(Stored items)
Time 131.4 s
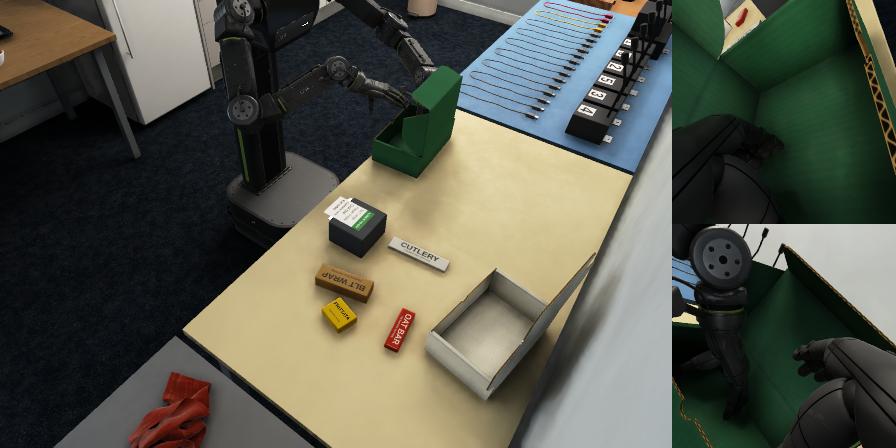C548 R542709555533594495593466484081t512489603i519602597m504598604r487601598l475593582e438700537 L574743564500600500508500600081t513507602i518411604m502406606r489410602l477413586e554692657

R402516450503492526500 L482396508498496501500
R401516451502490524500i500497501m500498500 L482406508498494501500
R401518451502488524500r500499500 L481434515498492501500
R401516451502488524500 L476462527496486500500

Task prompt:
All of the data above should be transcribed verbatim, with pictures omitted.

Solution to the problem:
Time 131.4 s
C548 R542709555533594495593466484081t512489603i519602597m504598604r487601598l475593582e438700537 L574743564500600500508500600081t513507602i518411604m502406606r489410602l477413586e554692657

R402516450503492526500 L482396508498496501500
R401516451502490524500i500497501m500498500 L482406508498494501500
R401518451502488524500r500499500 L481434515498492501500
R401516451502488524500 L476462527496486500500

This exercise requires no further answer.